I'm looking to run a Western Blot to identify expression of collagen type I from whole cell lysates of Saos-2 osteoblast cell lines.

I've listed reagents at the bottom of the post.

Experimental conditions are as follows:

Seed cells in 6 well plate, once confluent mineralize for 0, 3, 6, 9 and 12 days.

Scrape well contents and pellet.

Lyse pellet with RIPA buffer.

Quantify protein using Biorad DC assay.

1. Mix LSB with protein sample so that LSB is 1X and there is 28ug of protein to load

2. Load samples into gel and run gel at 80V for 10mins to allow protein to pass through stacker

3. Once on resolving gel run at 120V until dye front is right at bottom of gel/runs off of gel

4. Set up apparatus for transferring on to nitrocellulose membrane

5. Pre-soak membrane, sponges and filter paper for 5-10mins in transfer buffer

6. Make up “sandwich” with paper, gel, membrane and foam sponges use falcon tube or 5ml pipette to roll out any air bubbles

7. Run at 200V, 400mA for 1hr 30mins, with ice block in tank with a magnetic stirrer

8. Ponceau stain to check transfer – wash off with H20

9. Wash blot with PBS-T 0.1% for 5 mins (x2)

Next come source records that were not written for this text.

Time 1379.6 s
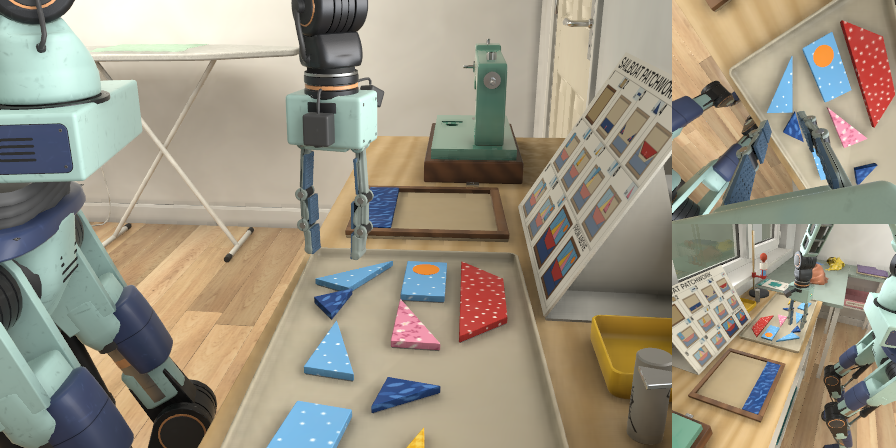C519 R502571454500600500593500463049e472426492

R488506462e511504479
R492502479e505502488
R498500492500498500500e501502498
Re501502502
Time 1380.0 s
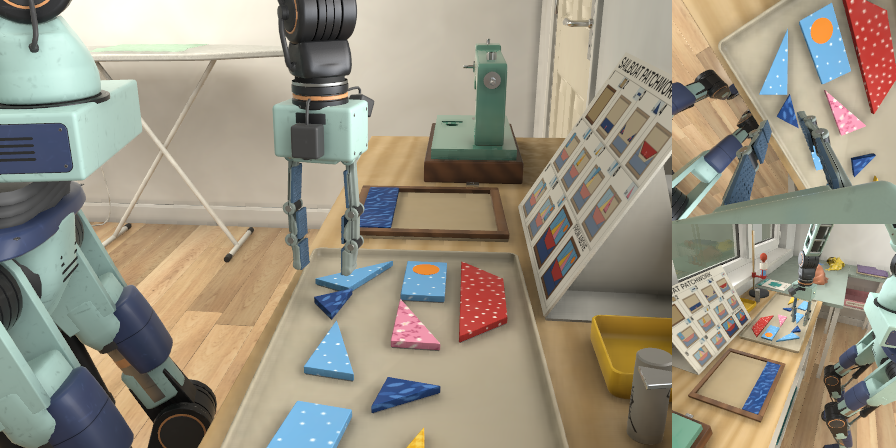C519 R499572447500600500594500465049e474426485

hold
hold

10. Block for 30mins with 10% Milk powder in PBS-T 0.1%

11. Make up primary Ab in 5% Milk powder in PBS-T 0.1% (1:1000 for Col 1 abcam Ab) – leave overnight in fridge

12. Wash Primary off with PBS-T 0.1% for 15mins

13. Add secondary Ab in 5% milk powder in PBS-T 0.1% (1:4000 for Licor Anti rabbit 800CW) – leave for 50mins-1hr

14. Wash for 15 mins (x2) in PBS-T 0.1%

15. Read on Licor

I'm often seeing a band at 250kDa which is about double the expected band of 130kDa which I suspect may be a dimer.

The antibody is meant for native conditions but there are a variety of posts on the abcam website where people have produced the band using denaturing conditions - I've tried full denaturing conditions resulting in loss of signal/many bands which I imagine are degradation products of the full Col 1 structure?

Abcam themselves said that it is possible to run it with reducing but non-denaturing conditions - again this resulted in a 250kDa band.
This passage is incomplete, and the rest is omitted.